US Traders Seek Oil Product Cargoes from N.Asia After Harvey -Sources
SINGAPORE, Aug 28 (Reuters) - U.S. traders are looking to import oil product cargoes from North Asia to the United States after Hurricane Harvey forced refineries across the U.S. Gulf Coast to shut down, refining and shipping industry sources told Reuters on Monday.
At least two North Asian refineries have been approached by refineries and traders in the United States seeking prompt jet fuel and diesel cargoes, two sources close to the matter said, declining to be named because they are not authorised to speak to media.
Singapore complex refining margins are already at their highest August level in five years as peak summer demand and refinery outages lift prices.
The Asian gasoline margin hit a more than one-year high on Monday while the naphtha margin registered a six-month high, Reuters data showed.
The most powerful hurricane to hit Texas in more than 50 years has resulted in the deaths of at least two people, caused severe flooding and forced the closure of Houston port and several refineries.
"Should these levels of outages remain in place, and using past hurricanes as proxies for the impact on oil demand, we roughly estimate that the impact of Harvey on the U.S. oil market would be to increase domestic crude availability by 1.4 million barrels per day (bpd) while removing 615,000-785,000 bpd of gasoline and 700,000 bpd of distillate supplies," Goldman Sachs analysts said in a note.

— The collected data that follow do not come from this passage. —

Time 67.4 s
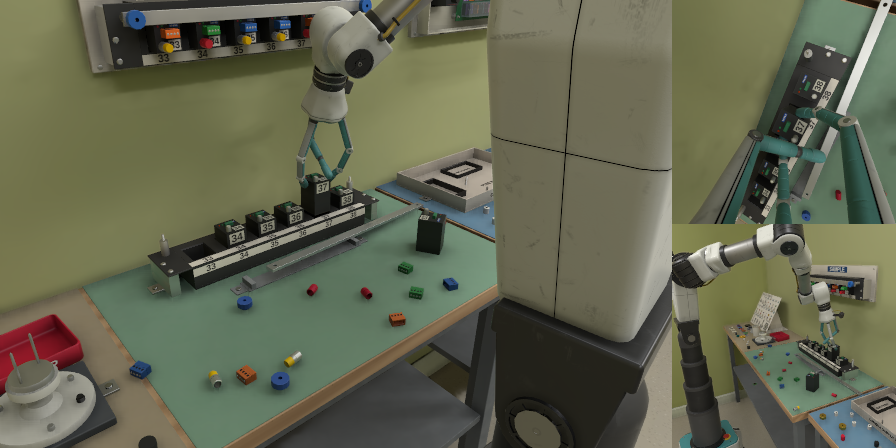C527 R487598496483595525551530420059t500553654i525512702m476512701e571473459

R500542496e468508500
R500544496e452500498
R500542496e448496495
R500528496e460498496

"Larger refinery outages would increase these long crude and short product impacts."
Refiners and United States-based traders are looking for prompt-loading diesel and jet fuel from North Asia, but there are limited cargoes available, the two refining sources said.
"The market in Asia is very tight, so we had to turn them away as our cargoes have been committed," one of the sources said.
This might mean that U.S. traders have to seek oil product cargoes from traders in Asia, likely paying higher prices, which could drive up spot prices in Asia, the second source said.
Asia is the most likely supplier of diesel and jet fuel cargoes to the United States because Europe is typically short of middle distillates. A recent spate of refinery incidents in Europe has also drawn down inventory of the fuels there.
Some 275,000 tonnes of oil products comprising mainly jet fuel had been provisionally fixed on vessels from Japan and South Korea to head mainly to the west coast of United States before to the storm, one Singapore-based shipbroker said, with more enquiries being made.
The arbitrage to ship diesel and jet fuel from Asia to the United States remains unprofitable as of Monday, but things could change, with prices in America expected to climb further, said one Singapore-based trading firm analyst who declined to be named because he is not authorised to speak to media.
For gasoline and naphtha, traders expect the United States and Latin America to draw on Europe's ample supplies instead of Asia. U.S. liquefied petroleum gas (LPG) shipments to Asia have been disrupted by the closure of the Houston shipping channel, an LPG trader said.